"That's a pretty heavy type of barbed-wire sticking out of the trunk of that tree, isn't it?

"That's not a wire, but let me tell you the story about that piece of metal showing there."

"You mean there's really a story about that?"

"Sure, and I think it's a rather impelling tale. Let's get out of this hot sunshine and sit under the shade of that maple over there. I'll see if I can recall all of the details."


It was back in '62 and Old Abe was calling for more volunteers. The Union forces were seldom victorious over the Rebels. President Lincoln's generals seemed to paint themselves as underdogs and kept petitioning for enlargement of their armies. So there appeared in Northern newspapers and on bulletin boards enlistment posters to stir the hearts of young men itching for glory.

That's what our hero, whom I'll call Tim, had on his mind as he took a wagonload of potatoes down to Union City. Before he got to the general store to unload, he had to make an abrupt stop as the horses shied at the sight and sound of a small motley band. The amateur musicians turned the corner and headed down Main Street to the tune of "Rally 'Round the Flag, Boys". 'Too bad brother Syl missed hearing that,' he thought.
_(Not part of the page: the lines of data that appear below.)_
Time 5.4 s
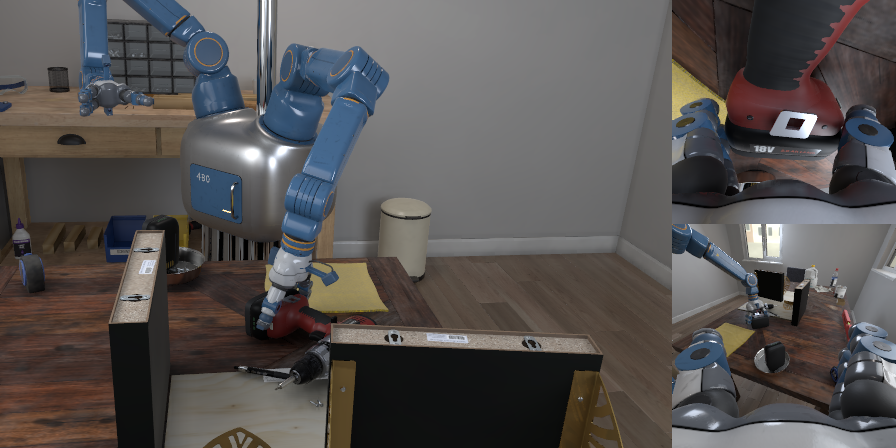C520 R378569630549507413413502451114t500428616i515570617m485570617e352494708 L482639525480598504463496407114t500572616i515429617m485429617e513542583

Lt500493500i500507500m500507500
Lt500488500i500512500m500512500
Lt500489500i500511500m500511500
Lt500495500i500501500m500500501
After the spuds were safely in the store's root cellar, Tim went upstairs to collect payment from the proprietor, Sam Elder.

As he counted out the bills from the till, Sam asked, "How is the health of your folks lately, Tim?"
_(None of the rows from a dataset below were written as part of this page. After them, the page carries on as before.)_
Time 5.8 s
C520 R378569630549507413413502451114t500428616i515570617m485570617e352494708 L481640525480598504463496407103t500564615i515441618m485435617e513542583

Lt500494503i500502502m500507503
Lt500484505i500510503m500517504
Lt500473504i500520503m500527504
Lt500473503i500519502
"Not too good, Mr. Elder. It's about all they can do is tend the garden."

"That's too bad", Sam replied.

"It sure is" said Tim, "I hope they can hold the farm together once we sign up."

"You really goin'?"

"Yep, and so's Syl, just as soon as we put up the last of the hay so's they'll have enough to get through the winter."
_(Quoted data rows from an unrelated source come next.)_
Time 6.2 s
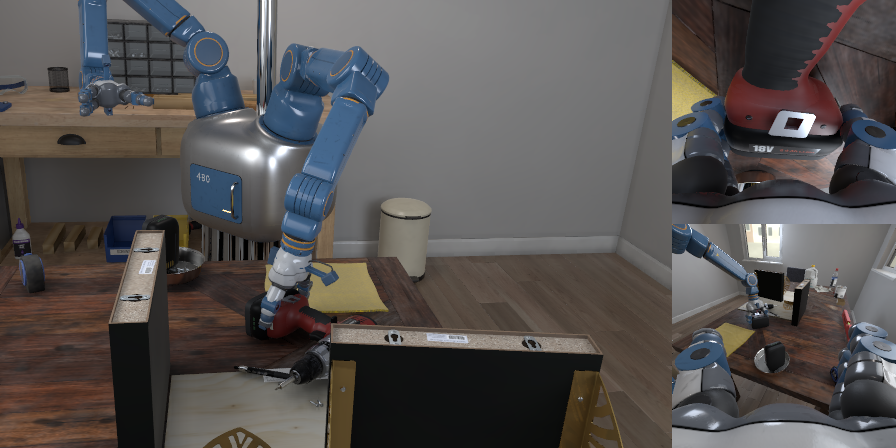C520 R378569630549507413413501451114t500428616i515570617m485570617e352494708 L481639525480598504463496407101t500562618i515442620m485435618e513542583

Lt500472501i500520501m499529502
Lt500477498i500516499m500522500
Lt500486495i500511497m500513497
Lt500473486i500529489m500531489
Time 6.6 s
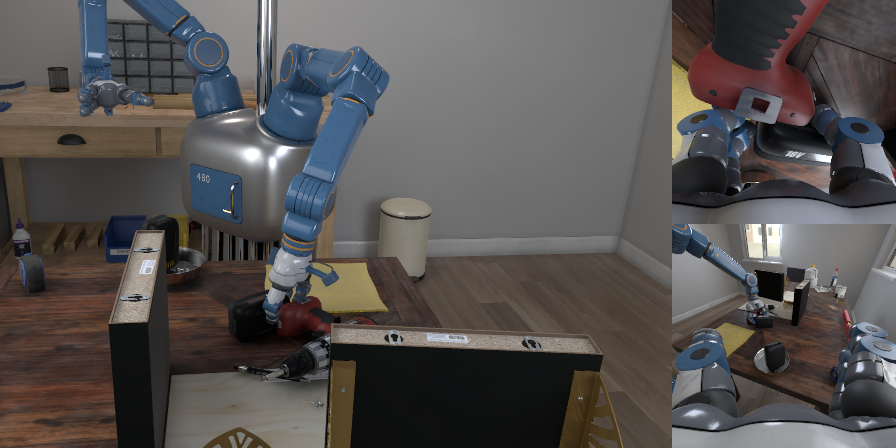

On his way home that day, Tim stopped in at his neighbor's across Hungry Run Road. Slim Cooley said he would watch that Tim's and Syl's parents got enough help to hold the Sergeant farm together. That item taken care of, Tim went home to spend the evening to discuss with his mother and father his and Syl's departure plans.

All the next day, even as he and Syl worked together, Tim thought over his decision to enlist. He would leave his muster bonus with Sam at the store as a reserve credit. And though his pay would be low at first, he planned to send most of it home. He imagined he could fight without buying extras from the sutlers. Tim and Syl finished pitching the last of the hay in the mow.

After the milking and breakfast the next morning, Mother Sargeant fixed the boys sacks filled with traveling food and special goodies she had made for them. Their goodbyes were said at the house. They didn't want any crying when they got on the "war wagon" which would be coming down the road collecting recruits.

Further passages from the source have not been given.